Importance of Parallel Text in Machine Translation

Modern machine translation systems learn from existing translations how to translate. translate.tilde.com also is such a system — a statistical machine translation system computing probabilities based on existing translations. Then, the probabilities of the translations are used in translating.
For a computer to be able to compute the probabilities of translations, we need the so-called parallel text, i.e., a text in one language with a corresponding translation in the other language; sentences of both texts should be aligned, i.e., we must know which sentence corresponds to which translation. The larger is the size of parallel texts available, the higher is the level of a machine translator you can train. Therefore, the parallel text is very significant in the development of machine translation.

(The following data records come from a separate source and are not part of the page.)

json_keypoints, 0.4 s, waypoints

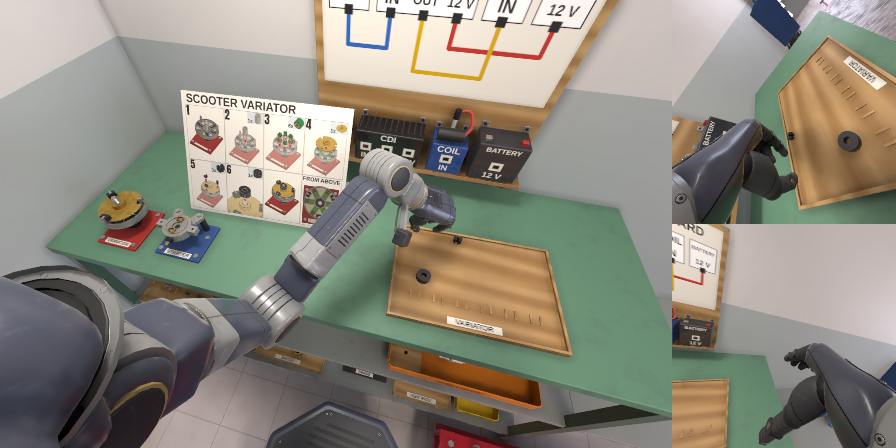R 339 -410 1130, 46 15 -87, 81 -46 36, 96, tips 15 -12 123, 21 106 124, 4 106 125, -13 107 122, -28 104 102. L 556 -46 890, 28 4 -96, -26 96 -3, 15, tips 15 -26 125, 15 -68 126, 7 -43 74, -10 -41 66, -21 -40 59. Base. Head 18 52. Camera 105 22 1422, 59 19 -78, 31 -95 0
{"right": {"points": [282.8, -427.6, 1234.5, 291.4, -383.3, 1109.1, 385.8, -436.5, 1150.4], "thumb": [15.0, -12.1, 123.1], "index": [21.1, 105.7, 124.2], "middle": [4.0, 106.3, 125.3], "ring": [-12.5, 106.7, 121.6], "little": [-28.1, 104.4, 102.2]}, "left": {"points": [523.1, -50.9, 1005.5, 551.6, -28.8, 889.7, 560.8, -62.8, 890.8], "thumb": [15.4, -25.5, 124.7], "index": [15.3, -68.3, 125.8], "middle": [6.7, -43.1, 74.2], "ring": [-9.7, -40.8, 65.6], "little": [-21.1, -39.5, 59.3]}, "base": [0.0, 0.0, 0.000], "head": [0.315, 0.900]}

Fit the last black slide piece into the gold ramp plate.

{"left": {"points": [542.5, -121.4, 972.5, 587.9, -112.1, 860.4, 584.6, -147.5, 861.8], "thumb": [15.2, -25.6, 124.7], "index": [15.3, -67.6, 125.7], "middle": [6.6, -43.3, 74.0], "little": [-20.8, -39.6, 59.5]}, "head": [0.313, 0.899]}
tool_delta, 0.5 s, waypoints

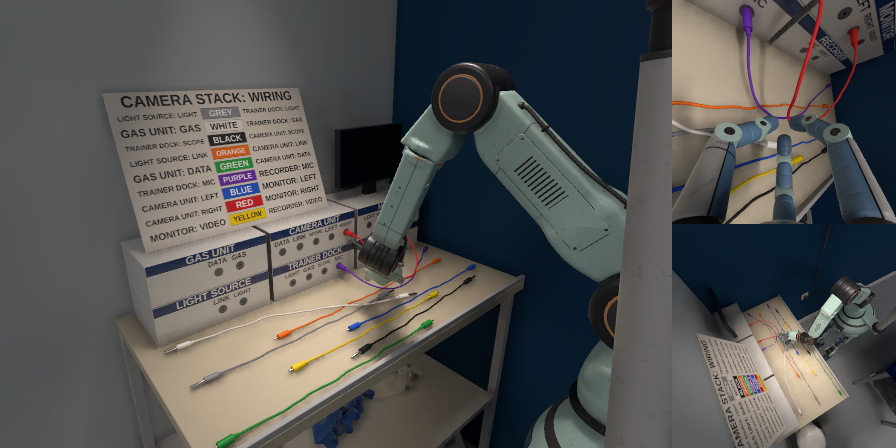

As a result, globally today various projects and activities take place with the aim to collect as many as possible parallel texts for both improving the machine translation and increasing the productivity of human translators. Tilde is also involved in a number of such activities. They include research projects, development projects of new services, and just good initiatives. This time, I'll tell about one of such initiatives, next time — about research and other projects we are involved in.

Tilde in collaboration with other companies such as Adobe, Oracle, Sun, Intel, Microsoft, etc., is one of the founders of the international TAUS Data Association (TAUS DA). The organization was created with the aim to share parallel text resources among those who have large parallel text resources available to them. The TAUS DA database contains translations from different organizations, including companies, EU institutions, individual translators. And these translations are very useful both in increasing the productivity of translators and in improving the machine translation systems. Tilde, too, has made available a big part of translations done in Tilde, and now they are included in the TAUS DA database.

Currently, these are just the first steps of real application (for details, see: http://www.tausdata.org/index.php/visitor-center/use-cases). Tilde also together with Adobe took part in an experiment organized by the TAUS DA with the aim to find out whether it is possible to create a customized machine translation system over a very short period of time (24 h) based on the TAUS DA data that would assist in translating real software interface and documentation. The answer is: yes, within 24 hours you can create a machine translation system based on the TAUS DA data that provides good English–Latvian translations of Adobe texts.